The process involved pruning, quantization, and parameter-efficient finetuning (PEFT) strategies, testing on models ranging from 2B to 70B parameters, across the Llama, Qwen, Mistral, and Phi families.
Performance Impact:
Llama 70B and Llama 13B models showed slight accuracy loss after 40% and 50% layer pruning, respectively.
Other models experienced minimal accuracy declines with 20-30% of layers removed.
Pruning Process:
- Identification of Layers for Removal: The team used a similarity score to find redundant or less important layers. Layers with the lowest angular distance between their representations were targeted for pruning.
- Layer Pruning Strategy: They progressively deleted layers that showed minimal change in output when compared to adjacent layers.
- Fine-tuning Post-pruning: The models were fine-tuned using QLoRA on the C4 dataset to recover any lost performance, focusing on regaining performance on benchmarks like MMLU and BoolQ.
Cost Benefits: The research highlighted a direct linear reduction in both memory and compute requirements for inference as layers were pruned, showcasing a method to make LLMs less resource-intensive.

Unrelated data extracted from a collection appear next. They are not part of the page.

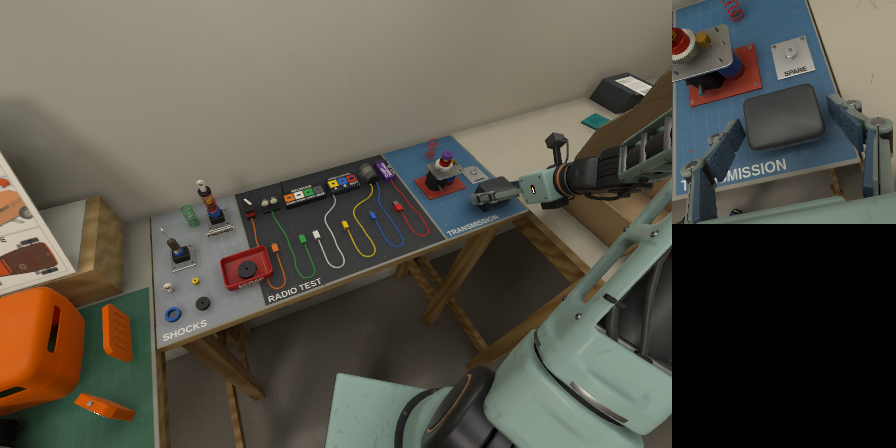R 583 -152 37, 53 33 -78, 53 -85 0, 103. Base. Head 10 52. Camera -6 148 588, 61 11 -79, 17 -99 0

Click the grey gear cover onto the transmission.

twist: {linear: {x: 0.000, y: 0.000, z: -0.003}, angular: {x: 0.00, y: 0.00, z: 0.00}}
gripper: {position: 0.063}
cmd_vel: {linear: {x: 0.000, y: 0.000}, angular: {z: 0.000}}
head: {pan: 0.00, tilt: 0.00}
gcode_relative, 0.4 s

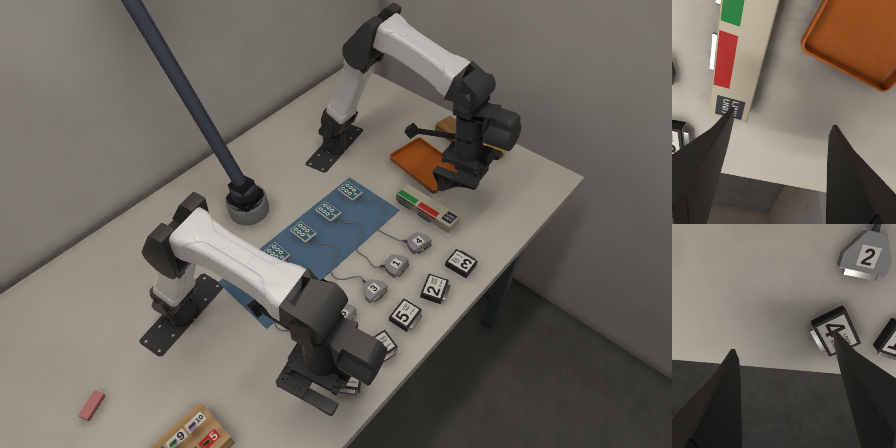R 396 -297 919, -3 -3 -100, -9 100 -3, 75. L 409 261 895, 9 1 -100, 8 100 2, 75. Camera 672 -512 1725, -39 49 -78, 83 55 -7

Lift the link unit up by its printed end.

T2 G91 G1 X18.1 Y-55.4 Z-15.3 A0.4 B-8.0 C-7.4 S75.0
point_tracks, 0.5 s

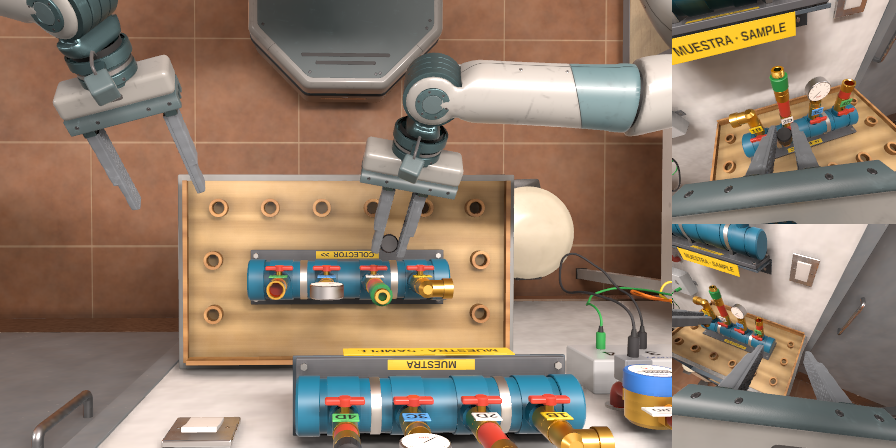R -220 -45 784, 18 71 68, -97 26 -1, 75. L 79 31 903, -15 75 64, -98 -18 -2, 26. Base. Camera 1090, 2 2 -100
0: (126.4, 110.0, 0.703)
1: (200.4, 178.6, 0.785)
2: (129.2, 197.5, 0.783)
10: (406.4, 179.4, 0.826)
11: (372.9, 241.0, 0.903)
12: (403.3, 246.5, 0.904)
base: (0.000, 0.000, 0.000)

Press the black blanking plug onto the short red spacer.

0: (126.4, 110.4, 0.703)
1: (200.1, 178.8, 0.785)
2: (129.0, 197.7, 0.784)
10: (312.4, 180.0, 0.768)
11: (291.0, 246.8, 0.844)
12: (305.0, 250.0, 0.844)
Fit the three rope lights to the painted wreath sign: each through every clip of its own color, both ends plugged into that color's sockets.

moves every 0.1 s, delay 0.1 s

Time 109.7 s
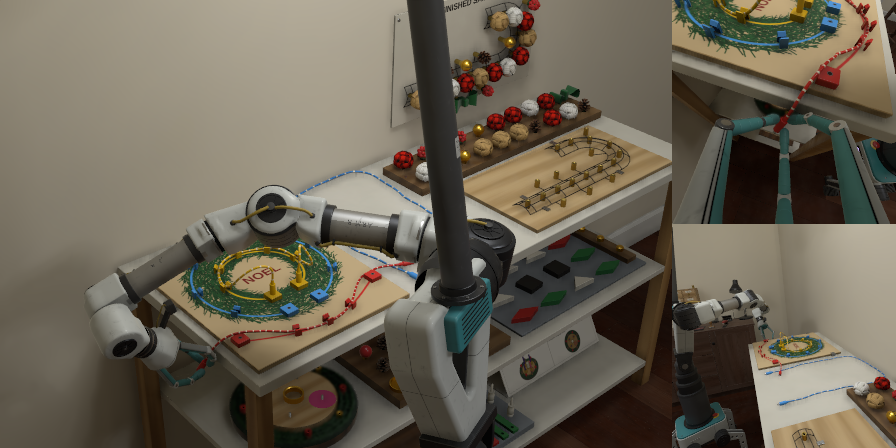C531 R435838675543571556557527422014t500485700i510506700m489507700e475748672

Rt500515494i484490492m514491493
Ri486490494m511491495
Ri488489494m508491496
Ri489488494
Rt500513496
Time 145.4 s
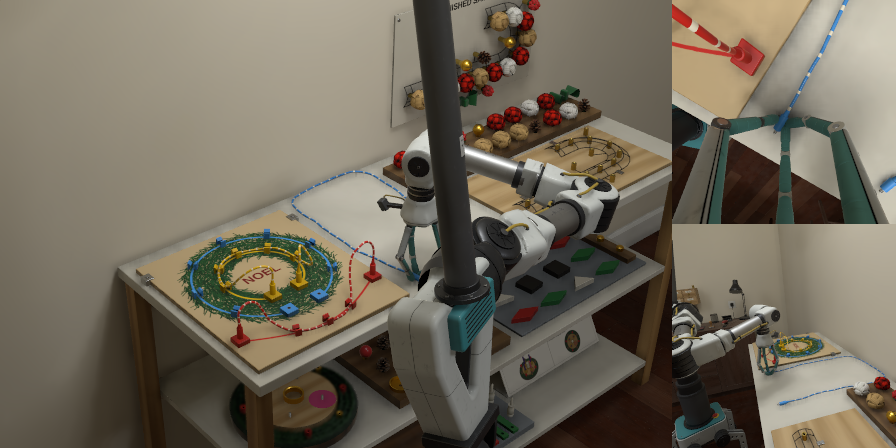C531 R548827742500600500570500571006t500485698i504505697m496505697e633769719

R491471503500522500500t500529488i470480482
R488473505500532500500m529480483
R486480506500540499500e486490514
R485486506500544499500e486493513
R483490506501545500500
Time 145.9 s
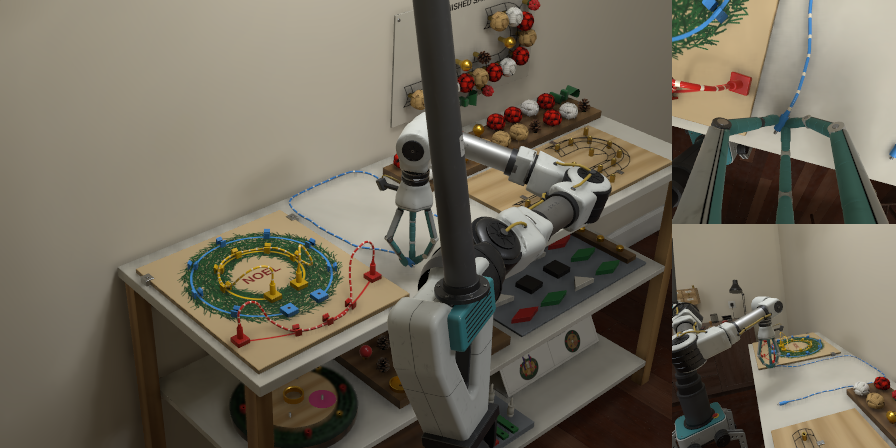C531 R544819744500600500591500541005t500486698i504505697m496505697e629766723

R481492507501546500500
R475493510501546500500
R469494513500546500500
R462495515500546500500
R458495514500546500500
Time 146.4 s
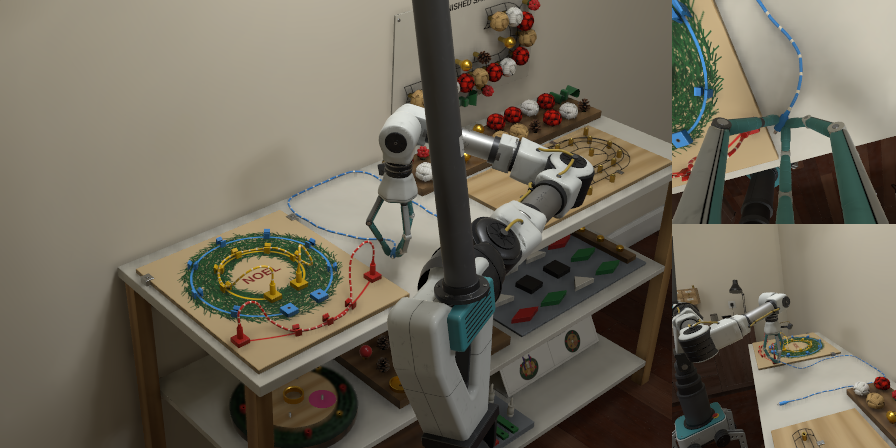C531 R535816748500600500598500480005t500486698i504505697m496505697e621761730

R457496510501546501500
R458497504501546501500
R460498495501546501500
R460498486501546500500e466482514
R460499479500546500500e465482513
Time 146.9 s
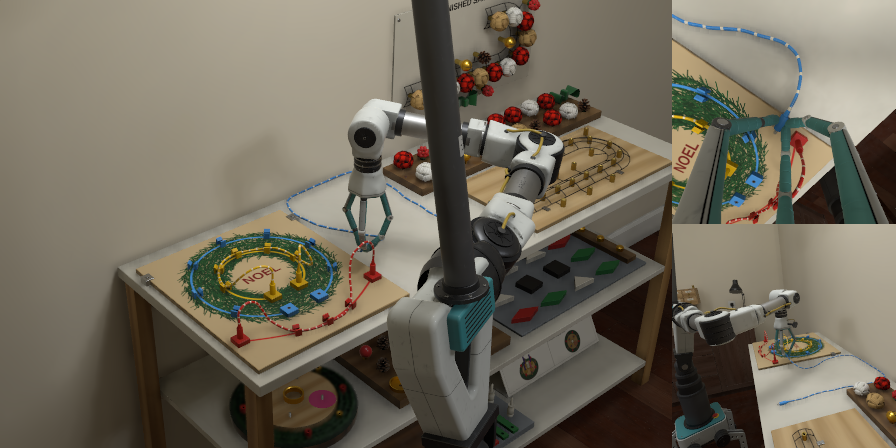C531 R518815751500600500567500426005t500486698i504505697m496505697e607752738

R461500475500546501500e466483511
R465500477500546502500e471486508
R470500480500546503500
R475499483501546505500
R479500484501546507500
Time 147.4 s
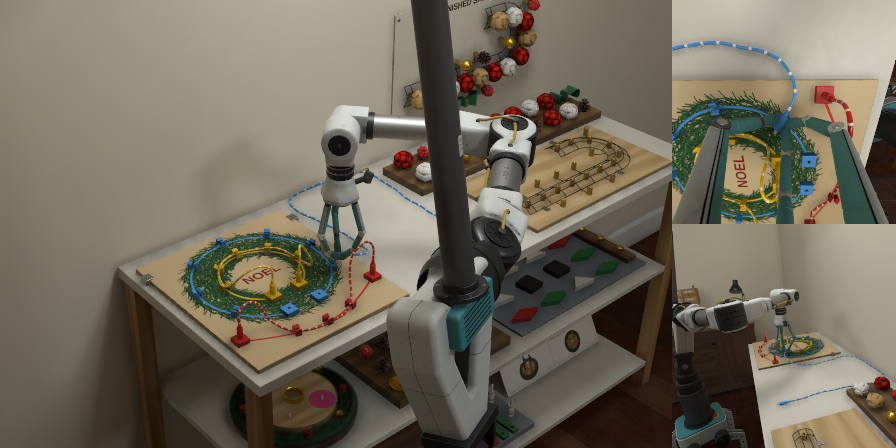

Critical Role of Shallow Layers: Findings indicated that shallow layers had a disproportionate imhttps://arxiv.org/html/2403.17887v1pact on model outcomes, suggesting deep layers could be removed with negligible effects. This points to potential inefficiencies in how deep layers are currently utilized.
Why This Matters
It suggests AI models might be more efficient than previously thought, opening paths to faster, cheaper AI, challenging the necessity of large models, and indicating a need to refine training methods to fully utilize model capacity.
Community Feedback
Tomas Miskov: “Interesting stuff. So why can’t we just train a smaller network and get the same result? “
Stuart Watson: “The LLM AI field is so new that proper optimisation is just starting. Papers like this show there are massive leaps available”
Img2Img Turbo Sketch
The space proposes a general method for adapting a single-step diffusion model to new tasks and domains through adversarial learning. This enables to leverage the internal knowledge of pre-trained diffusion models while achieving efficient inference.
You can try it directly within the space by entering a text prompt, sketching a first draft, choosing the style and the level of sketch guidance and generate an image based on your settings.
AnimateDiff-Lightning
AnimateDiff-Lightning is a lightning-fast text-to-video generation model. It can generate videos more than ten times faster than the original AnimateDiff. From a text prompt, the distilled model from AnimateDiff SD1.5 v2 generates a video in just a few seconds.
You can try it in the space by entering a text prompt and selecting the base model, the type of motion you want and the number of inference steps.